Other policies reinforce the above scenario. In this case, in order to boost the production of cheaper goods, governments have maintained artificially low food prices in urban areas. The strategy here is to maintain urban food prices below market levels to reduce the cost of urban labor and urban life. This policy has resulted in inadequate compensation of rural producers for the costs they incur to produce food products and thus have aggravated rural poverty. On the other hand, these policies have also made city life more attractive and pulled them from rural areas. As a result of these policies, an average of 270,000 rural migrants have been arriving in Mexico City annually over the last ten years, transforming it into one of the largest cities in the world.

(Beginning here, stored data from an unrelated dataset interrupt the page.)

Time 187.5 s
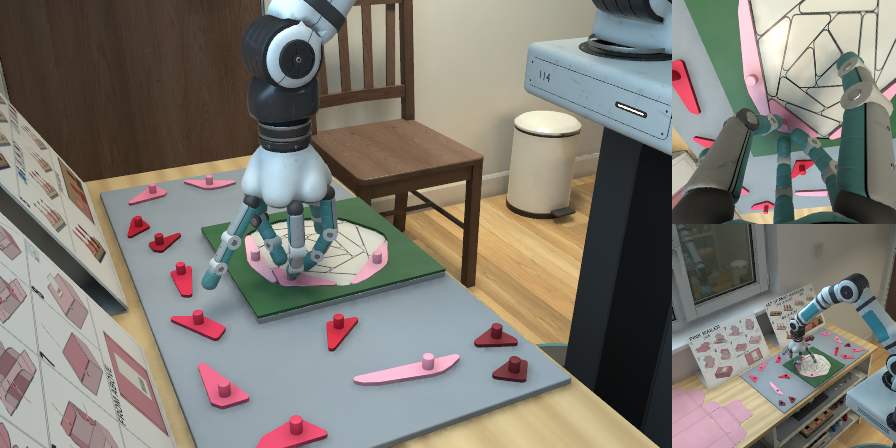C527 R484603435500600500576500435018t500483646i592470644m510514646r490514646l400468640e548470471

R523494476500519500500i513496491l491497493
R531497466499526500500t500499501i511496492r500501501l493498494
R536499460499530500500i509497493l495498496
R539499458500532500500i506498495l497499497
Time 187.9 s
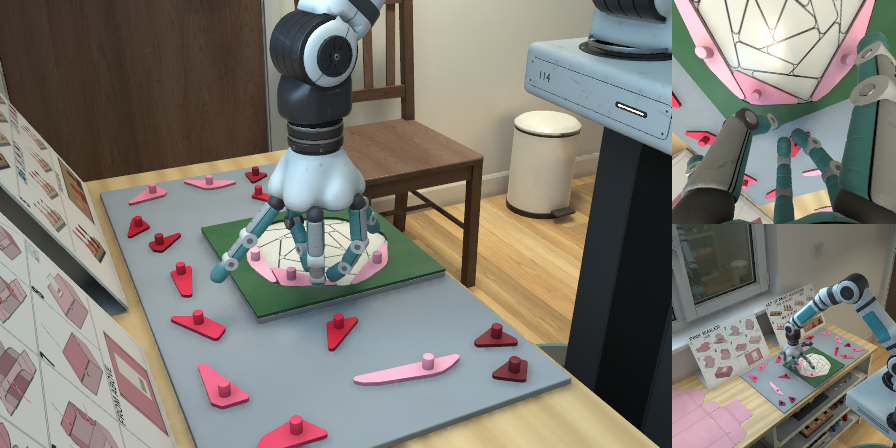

International migration includes labor migration, refugees and undocumented migrants. Similar to rural-to-urban migration, individuals move in search of jobs and a better life. Income disparities among regions, and job opportunities, are key motivating factors. The migration policies of sending and receiving countries also play a key role. The best current estimate from the United Nations Population Fund, indicates that more than 100 million people were living outside their countries of birth or citizenship in 1998. There is a number of reasons why this figure is rising, but an important one is that the native labor pool in the industrialized countries is shrinking, while the developing world’s workforce is rapidly increasing. Figure 4 shows the countries with largest stock of migrants in their population, while figure 5 shows the countries whose populations have the largest percentage of migrants. Today, international migration is at an all-time high. About 2% of the Earth’s population has moved away from the country of origin.

What are the Problems Associated with Rapid Urban Growth?
The urbanization process refers to much more than simple population growth; it involves changes in the economic, social and political structures of a region. Rapid urban growth is responsible for many environmental and social changes in the urban environment and its effects are strongly related to global change issues. The rapid growth of cities strains their capacity to provide services such as energy, education, health care, transportation, sanitation and physical security. Because governments have less revenue to spend on the basic upkeep of cities and the provision of services, cities have become areas of massive sprawl, serious environmental problems, and widespread poverty.

During the 19th and early 20th centuries, urbanization resulted from and contributed to industrialization. New job opportunities in the cities motivated the mass movement of surplus population away from the countryside. At the same time, migrants provided cheap, plentiful labor for the emerging factories. Today, due to movements such as globalization, the circumstances are similar in developing countries. Here the concentration of investments in cities attracts large numbers of migrants looking for employment, thereby creating a large surplus labor force, which keeps wages low. This situation is attractive to foreign investment companies from developed countries who can produce goods for far less than if the goods were produced where wages are higher. Thus, one might wonder if urban poverty serves a distinct function for the benefit of global capital.


One of the major effects of rapid urban growth is “urban sprawl"- scattered development that increases traffic, saps local resources and destroys open space. Urban sprawl is responsible for changes in the physical environment, and in the form and spatial organization of cities.